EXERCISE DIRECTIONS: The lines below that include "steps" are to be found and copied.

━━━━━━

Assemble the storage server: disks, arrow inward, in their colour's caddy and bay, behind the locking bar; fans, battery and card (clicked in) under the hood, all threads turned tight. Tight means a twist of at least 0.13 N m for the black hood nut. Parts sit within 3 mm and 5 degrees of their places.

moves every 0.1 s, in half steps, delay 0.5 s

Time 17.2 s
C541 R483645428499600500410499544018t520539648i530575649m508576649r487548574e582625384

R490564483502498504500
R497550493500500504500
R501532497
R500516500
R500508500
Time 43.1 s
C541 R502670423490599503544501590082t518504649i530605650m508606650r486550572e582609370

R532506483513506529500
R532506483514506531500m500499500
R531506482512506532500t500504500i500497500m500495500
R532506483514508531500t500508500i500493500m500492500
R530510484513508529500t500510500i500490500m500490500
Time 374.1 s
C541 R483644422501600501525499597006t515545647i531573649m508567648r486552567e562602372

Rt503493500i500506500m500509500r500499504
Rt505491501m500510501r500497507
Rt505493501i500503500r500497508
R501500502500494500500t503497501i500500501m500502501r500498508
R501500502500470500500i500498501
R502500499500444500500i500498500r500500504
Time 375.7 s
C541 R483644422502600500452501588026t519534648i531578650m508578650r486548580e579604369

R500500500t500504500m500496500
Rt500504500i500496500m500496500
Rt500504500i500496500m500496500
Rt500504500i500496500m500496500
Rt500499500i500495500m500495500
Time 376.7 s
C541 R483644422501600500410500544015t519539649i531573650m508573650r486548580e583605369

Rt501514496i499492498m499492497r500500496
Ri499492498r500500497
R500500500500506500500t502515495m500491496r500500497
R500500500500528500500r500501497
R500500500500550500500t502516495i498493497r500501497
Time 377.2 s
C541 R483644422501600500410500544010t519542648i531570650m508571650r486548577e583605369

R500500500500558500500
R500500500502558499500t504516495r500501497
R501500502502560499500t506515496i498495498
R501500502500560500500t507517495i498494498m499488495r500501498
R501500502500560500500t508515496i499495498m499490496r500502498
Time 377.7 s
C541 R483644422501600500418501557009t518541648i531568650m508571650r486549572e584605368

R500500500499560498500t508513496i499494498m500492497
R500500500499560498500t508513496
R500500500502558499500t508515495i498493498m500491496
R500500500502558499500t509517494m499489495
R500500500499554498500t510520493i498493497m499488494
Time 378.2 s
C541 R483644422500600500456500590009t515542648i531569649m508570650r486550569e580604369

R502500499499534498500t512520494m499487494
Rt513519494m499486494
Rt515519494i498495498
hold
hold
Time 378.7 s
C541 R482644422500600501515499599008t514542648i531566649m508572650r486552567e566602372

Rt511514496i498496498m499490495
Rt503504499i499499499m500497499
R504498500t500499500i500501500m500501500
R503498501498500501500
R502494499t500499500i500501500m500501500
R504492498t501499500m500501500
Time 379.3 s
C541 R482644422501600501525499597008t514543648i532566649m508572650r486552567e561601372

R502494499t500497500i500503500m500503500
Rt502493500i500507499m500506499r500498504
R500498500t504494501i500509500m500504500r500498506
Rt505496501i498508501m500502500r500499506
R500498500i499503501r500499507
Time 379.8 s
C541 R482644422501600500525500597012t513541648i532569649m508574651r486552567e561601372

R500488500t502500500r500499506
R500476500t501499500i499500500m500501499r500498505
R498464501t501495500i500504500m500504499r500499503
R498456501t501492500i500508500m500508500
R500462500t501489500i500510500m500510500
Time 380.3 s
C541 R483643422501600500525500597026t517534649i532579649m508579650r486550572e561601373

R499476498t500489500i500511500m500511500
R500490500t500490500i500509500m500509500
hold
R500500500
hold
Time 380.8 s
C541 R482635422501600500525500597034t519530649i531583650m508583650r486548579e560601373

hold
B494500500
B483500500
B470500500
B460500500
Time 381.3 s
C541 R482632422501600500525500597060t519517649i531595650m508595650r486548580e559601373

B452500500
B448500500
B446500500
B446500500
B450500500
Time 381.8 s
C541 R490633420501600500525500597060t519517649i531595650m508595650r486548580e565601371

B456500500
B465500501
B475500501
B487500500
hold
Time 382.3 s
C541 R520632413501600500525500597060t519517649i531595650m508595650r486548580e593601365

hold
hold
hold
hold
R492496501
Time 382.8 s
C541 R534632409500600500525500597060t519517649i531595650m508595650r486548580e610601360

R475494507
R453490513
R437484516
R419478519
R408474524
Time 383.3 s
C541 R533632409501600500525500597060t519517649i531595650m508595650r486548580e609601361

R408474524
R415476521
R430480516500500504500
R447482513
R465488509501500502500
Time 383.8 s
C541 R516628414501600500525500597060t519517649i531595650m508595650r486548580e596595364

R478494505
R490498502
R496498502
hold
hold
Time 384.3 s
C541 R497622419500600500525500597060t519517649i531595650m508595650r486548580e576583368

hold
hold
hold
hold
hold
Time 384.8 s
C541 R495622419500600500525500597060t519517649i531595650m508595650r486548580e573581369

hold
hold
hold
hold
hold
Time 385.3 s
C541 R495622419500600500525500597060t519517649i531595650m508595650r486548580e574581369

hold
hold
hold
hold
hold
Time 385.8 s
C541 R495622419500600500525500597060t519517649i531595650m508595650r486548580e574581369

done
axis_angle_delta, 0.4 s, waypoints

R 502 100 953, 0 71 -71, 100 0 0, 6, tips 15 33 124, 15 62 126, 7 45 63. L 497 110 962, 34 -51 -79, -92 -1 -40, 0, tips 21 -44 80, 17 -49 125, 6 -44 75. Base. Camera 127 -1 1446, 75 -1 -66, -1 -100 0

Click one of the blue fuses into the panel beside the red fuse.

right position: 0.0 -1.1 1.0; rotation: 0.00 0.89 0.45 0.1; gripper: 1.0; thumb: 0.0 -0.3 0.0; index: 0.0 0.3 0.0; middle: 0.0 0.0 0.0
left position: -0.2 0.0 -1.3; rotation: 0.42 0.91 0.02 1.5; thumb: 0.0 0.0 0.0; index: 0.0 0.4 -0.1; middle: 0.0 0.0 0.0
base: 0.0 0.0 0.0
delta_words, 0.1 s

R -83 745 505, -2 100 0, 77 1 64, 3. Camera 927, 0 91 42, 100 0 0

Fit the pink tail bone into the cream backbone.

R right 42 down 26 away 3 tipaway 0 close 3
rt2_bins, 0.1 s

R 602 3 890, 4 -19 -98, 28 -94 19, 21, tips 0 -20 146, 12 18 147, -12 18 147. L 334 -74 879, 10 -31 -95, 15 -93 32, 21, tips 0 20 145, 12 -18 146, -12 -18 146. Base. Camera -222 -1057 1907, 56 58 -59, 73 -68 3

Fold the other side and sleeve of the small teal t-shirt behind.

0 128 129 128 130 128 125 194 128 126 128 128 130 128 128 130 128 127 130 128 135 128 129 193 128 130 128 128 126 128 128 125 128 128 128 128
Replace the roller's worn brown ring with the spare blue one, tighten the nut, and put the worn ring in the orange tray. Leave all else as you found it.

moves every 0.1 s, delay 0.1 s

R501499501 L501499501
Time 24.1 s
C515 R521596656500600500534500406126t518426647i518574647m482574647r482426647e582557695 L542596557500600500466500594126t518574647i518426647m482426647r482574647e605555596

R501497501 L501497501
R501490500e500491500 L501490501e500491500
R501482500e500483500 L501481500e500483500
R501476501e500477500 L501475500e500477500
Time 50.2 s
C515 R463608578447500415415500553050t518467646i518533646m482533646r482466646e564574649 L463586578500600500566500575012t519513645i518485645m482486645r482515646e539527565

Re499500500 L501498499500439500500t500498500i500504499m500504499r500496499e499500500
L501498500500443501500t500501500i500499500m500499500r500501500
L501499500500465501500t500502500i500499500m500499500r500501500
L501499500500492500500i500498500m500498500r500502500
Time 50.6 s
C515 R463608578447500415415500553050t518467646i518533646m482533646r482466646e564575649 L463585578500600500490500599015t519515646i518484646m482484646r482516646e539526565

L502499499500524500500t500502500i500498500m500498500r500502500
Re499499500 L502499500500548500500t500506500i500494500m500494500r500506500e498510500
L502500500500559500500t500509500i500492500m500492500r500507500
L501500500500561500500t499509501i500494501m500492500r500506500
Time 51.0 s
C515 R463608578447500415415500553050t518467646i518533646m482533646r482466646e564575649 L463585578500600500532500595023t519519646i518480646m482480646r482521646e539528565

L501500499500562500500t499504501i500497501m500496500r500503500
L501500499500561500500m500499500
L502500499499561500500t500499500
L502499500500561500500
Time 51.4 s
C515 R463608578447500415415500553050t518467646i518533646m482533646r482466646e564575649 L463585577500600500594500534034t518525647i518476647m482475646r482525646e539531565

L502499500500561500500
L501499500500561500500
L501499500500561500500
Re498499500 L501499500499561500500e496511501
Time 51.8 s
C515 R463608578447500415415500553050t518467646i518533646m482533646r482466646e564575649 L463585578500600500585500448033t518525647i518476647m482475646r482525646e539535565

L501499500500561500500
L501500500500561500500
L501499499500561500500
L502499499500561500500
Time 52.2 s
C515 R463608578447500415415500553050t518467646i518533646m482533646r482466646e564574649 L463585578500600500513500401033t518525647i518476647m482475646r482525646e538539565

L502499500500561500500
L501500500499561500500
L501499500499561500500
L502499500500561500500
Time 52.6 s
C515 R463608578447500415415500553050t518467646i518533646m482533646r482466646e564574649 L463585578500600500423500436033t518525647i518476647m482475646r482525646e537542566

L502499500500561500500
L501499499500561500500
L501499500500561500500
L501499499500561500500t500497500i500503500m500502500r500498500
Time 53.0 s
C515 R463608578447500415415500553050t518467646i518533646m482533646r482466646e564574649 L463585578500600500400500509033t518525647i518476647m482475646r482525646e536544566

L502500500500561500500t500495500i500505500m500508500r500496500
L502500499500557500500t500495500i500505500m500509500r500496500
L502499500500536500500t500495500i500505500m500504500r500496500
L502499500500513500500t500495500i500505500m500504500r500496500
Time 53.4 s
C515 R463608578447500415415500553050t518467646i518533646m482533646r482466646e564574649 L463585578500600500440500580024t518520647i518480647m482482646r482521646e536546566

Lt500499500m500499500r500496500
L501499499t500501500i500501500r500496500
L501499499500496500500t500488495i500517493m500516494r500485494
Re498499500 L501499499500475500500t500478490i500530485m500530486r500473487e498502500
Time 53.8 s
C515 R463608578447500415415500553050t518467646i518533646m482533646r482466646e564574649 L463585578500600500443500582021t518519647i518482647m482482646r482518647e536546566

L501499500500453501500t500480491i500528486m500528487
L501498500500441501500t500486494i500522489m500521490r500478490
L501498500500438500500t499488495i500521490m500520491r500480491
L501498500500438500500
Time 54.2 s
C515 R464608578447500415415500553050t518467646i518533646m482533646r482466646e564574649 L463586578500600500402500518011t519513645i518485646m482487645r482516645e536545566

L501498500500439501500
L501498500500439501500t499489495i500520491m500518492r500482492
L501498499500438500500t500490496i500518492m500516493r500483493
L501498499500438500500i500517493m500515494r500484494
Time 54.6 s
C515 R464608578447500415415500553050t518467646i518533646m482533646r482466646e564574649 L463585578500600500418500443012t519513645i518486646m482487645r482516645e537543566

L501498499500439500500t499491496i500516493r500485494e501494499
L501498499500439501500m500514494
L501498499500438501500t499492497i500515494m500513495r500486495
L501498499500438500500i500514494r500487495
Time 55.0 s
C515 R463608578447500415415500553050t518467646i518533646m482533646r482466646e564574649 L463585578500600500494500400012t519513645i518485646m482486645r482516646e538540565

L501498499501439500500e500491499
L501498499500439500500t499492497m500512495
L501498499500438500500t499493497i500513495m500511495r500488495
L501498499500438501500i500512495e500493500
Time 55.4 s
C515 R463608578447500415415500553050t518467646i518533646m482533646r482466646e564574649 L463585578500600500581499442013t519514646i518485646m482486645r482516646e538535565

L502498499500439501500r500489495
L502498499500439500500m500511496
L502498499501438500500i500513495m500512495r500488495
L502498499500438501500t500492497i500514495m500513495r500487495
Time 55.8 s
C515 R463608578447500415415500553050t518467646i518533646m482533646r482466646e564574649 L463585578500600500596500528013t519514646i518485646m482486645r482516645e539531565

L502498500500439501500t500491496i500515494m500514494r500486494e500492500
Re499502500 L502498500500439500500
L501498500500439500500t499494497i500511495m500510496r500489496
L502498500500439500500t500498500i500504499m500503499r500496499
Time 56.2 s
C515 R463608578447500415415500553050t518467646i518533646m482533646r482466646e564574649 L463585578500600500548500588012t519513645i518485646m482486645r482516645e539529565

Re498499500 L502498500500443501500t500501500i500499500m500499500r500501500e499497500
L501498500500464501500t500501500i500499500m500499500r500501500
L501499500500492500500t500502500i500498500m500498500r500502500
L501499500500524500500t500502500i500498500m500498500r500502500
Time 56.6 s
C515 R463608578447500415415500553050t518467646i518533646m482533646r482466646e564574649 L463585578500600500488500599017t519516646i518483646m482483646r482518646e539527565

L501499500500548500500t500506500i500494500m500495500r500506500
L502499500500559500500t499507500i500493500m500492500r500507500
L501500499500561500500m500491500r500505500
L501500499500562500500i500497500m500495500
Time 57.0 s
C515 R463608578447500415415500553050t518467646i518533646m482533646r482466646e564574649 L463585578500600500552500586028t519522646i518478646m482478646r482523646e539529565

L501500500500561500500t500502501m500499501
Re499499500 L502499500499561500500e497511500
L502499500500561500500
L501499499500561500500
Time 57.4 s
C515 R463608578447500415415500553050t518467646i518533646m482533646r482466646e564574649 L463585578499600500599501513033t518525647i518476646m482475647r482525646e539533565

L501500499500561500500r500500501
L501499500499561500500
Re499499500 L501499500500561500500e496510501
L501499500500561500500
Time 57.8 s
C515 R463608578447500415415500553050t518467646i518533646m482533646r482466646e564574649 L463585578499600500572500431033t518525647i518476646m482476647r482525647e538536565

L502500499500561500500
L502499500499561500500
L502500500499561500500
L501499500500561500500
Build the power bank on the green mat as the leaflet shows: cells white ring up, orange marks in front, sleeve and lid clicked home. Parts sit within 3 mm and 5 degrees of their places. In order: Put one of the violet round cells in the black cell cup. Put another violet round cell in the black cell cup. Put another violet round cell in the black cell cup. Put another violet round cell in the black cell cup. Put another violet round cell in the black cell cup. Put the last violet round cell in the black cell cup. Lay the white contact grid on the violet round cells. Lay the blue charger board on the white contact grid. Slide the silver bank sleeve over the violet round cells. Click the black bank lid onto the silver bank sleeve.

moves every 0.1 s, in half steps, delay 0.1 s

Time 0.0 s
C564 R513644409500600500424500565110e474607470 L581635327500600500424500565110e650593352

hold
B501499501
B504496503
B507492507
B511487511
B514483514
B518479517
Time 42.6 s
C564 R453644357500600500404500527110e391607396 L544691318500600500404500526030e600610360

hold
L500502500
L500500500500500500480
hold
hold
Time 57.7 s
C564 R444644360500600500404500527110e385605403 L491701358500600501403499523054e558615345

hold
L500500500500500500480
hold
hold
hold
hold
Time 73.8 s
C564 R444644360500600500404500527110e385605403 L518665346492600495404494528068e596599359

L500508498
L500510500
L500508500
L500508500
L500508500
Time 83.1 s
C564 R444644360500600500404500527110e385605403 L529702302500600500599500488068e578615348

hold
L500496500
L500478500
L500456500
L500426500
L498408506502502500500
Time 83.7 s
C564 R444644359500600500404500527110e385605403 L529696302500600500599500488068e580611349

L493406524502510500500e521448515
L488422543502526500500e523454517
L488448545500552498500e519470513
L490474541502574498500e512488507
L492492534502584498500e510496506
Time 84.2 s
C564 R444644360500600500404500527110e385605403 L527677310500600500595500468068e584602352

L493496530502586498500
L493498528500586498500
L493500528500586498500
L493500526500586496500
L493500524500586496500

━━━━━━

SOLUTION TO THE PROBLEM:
moves every 0.1 s, in half steps, delay 0.5 s
moves every 0.1 s, in half steps, delay 0.1 s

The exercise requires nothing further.